Regressado a Lisboa tem visões com o Mandarim. Acaba por pedir ao Diabo que ressuscite o Mandarim e o
livre da fortuna. Teodoro deixa a sua fortuna ao Diabo, em testamento. Volta à sua vida de aborrecimento e
saciedade, considerando finalmente, que "só sabe bem o pão que dia-a-dia ganham as nossas mãos".
 A Moça Mais Bonita do Rio de Janeiro
"A Moça Mais Bonita do Rio de Janeiro", de autoria de Artur Azevedo, é um conto de fadas às avessas que conta
a história de uma bela jovem impedida de casar com quem ela ama. Tudo isso com muito bem humor, recheado
de ironia, próprias do autor.
 Nova Viagem à Lua

"Nova Viagem à Lua" é uma opereta de três atos escrita por Artur Azevedo em 1877, de co-autoria de Frederico
Severo e com música de Le Coq. Foi representada pela primeira vez no Teatro Fênix Dramática no Rio de
Janeiro. Seus personagens são criados, escravos, estudantes, máscaras, cocotes, etc. O primeiro ato passa-se em
Ubá/MG, ao passo que os dois últimos passam na corte.

 O Barão de Pituaçu
Em 1887, Artur Azevedo lança a peça teatral "O Barão de Pituaçu", subdividida em quatro atos. Na narração,
predomina o humor característico do autor, que narra a conversa de um capoeira na cidade do Rio de Janeiro.

 O Diletante
"O Diletante" é uma peça de teatro escrita por Artur Azevedo em 1846. Foi dedicada a Júlia Lopes e Almeida,
autora da cintilante crônica "Reflexões de um Marido", cuja leitura inspirou Azevedo.
 O Homem
"O Homem" é uma revista fluminense de 1887, em prosa e verso, em três atos e dez quadros, escrita por Artur
Azevedo. Seus personagens são transeuntes, passageiros, vendedores ambulantes, marinheiros franceses,
inimigos da justiça, policiais, carregadores, atores e atrizes.


 O Tribofe

"O Tribofe", de Artur Azevedo, quer dizer ao mesmo tempo trapaça e namorico. Trata-se de uma peça que
conta a história de uma família que chega ao Rio de Janeiro e se perdem. Aventuras acontecem e, no final, se
reencontram e voltam para o interior. Comédia muito interessante e divertida.

 A Casadinha de Fresco

"A Casadinha de Fresco", de autoria de Artur de Azevedo, é uma ópera cômica em três atos, representada pela
primeira vez no Rio de Janeiro em 1876 e em São Paulo, no mesmo ano. Passa-se em Viamão e Porto Alegre,
ambas cidades do Rio Grande do Sul, nos tempos coloniais.

 A Filha de Maria Angu
"A Filha de Maria Angu", escrita por Artur Azevedo, é uma paródia de uma ópera francesa chamada "La Fille de
Mme. Ango". O autor a escreveu sem intenção de exibi-la, mas ao ser lida pela primeira vez foi bastante
disputada por dois empresários e tornou-se um sucesso com mais de cem representações.

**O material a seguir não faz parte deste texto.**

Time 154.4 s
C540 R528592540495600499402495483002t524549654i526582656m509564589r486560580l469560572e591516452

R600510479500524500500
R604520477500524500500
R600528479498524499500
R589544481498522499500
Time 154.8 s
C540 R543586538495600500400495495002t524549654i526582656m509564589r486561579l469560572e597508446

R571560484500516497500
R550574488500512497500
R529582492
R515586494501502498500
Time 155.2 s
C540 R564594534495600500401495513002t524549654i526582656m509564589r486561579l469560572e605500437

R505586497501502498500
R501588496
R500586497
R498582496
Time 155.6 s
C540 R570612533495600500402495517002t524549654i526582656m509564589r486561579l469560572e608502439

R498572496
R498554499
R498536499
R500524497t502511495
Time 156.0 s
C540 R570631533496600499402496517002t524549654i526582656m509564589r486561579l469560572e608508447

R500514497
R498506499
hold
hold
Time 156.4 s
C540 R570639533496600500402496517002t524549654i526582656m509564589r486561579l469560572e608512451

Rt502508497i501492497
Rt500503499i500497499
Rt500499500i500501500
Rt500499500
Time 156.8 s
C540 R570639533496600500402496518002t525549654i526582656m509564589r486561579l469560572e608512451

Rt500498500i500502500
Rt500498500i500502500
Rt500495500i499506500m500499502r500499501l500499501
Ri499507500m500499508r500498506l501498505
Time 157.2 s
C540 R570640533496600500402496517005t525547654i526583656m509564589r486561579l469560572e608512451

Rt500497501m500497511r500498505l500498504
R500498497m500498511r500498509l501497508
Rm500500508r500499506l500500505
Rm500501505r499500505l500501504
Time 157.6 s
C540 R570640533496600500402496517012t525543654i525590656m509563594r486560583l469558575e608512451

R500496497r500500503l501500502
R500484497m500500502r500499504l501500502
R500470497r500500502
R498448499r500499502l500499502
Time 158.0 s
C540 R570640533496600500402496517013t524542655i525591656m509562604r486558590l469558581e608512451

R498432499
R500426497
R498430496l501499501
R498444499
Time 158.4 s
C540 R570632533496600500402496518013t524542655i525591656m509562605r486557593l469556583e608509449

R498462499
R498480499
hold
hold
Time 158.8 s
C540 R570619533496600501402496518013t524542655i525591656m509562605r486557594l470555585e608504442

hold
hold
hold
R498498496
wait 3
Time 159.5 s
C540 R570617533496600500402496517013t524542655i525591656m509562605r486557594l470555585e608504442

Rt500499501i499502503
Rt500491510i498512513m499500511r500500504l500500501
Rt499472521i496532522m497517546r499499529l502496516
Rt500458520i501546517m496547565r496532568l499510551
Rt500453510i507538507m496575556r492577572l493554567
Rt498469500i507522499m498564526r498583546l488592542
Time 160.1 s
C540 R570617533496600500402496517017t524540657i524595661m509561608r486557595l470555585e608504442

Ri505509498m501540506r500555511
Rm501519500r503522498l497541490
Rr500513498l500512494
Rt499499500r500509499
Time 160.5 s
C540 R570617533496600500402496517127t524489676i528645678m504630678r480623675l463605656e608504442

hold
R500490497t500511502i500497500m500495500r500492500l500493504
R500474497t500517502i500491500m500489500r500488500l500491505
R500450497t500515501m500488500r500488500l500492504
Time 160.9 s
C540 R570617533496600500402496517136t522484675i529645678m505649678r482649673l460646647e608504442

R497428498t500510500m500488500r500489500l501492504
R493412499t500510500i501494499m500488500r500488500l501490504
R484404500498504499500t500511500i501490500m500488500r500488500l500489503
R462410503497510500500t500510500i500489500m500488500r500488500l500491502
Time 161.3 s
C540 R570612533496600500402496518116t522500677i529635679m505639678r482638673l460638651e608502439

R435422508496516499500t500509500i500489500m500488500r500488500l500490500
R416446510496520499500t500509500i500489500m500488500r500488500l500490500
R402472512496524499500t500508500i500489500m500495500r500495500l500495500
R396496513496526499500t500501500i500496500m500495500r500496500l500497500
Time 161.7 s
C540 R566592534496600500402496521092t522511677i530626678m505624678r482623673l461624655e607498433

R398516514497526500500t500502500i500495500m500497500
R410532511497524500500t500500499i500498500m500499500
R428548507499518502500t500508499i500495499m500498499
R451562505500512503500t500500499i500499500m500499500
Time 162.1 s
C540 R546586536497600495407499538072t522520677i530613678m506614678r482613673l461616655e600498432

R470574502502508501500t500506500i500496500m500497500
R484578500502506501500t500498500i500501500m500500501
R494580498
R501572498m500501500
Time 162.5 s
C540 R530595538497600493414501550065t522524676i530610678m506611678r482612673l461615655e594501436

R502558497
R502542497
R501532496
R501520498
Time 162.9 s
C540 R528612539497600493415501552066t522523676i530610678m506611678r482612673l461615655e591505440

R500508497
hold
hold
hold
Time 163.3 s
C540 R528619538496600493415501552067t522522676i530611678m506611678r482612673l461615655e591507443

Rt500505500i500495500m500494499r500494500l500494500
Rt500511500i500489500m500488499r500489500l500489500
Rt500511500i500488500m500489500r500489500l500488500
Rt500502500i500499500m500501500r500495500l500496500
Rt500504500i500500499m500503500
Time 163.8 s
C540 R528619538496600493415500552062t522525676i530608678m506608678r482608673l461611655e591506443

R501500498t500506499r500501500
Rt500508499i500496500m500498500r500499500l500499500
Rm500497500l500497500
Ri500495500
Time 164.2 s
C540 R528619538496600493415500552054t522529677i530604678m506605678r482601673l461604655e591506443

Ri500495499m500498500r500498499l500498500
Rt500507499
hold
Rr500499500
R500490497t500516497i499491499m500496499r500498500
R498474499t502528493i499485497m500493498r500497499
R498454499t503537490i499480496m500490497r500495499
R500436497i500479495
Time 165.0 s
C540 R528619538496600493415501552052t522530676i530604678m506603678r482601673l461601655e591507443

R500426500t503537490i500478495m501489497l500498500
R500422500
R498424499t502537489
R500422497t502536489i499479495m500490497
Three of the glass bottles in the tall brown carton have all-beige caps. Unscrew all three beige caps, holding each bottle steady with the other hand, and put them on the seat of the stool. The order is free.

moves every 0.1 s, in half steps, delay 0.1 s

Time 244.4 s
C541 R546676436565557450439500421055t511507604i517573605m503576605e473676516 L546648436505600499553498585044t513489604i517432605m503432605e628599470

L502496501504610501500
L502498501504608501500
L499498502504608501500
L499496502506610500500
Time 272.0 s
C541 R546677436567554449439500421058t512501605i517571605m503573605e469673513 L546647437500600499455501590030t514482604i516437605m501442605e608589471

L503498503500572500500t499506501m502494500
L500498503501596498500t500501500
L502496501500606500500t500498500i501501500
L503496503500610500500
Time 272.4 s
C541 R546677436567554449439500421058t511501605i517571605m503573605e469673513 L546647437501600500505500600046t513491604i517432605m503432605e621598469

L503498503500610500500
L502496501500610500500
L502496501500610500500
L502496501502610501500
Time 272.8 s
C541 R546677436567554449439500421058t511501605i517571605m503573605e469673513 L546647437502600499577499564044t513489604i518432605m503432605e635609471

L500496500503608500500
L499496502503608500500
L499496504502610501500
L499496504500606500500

 A Princesa dos Cajueiros

"A Princesa dos Cajueiros" é uma ópera cômica em um prólogo e dois atos escrita por Artur Azevedo, com
música de Francisco de Sá Noronha. Foi representada pela primeira vez no Rio de Janeiro, no Teatro Fênix
Dramática, em 6 de março de 1880.

 Abel e Helena
"Abel e Helena" é uma peça cômica e lírica de autoria de Artur Azevedo. Escrita a propósito da ópera-cômica "A
Bela Helena" de Henrique Heilhac e Ludovico Halévy. Com música de Jacques Offenbach..

 Contos Fora de Moda

"Contos Fora de Moda" é uma coletânea de contos escritos por Artur Azevedo. Fazem parte dessa obra os
seguintes contos: "O Viúvo", "Romantismo", "Questão de Honra", "A Cozinheira", "Caiporismo", "Plebiscito", "A
Praia de Santa Luzia", "Black", "A Filha do Patrão", "Ardil", "Útil Inda Brincando", "Uma Noite em Petrópolis",
"Uma Embaixada", "Vingança", "Como Eu Me Diverti", "A Dona Branca", "O Velho Lima", "A Réclame", "O
Contrabando", "A Água de Janos" e "Marcelina".


 O Dote

"O Dote" é uma comédia de Artur Azevedo que fez imenso sucesso em 1907. O enredo, simples e curto, não
permite um aprofundamento emotivo como nas outras comédias curtas do autor. A simplicidade fornece o
ritmo acelerado ao desenvolvimento da fábula, o que não significa que esta peque por falta de continuidade.
Pelo contrário, trata-se de um texto bastante coeso.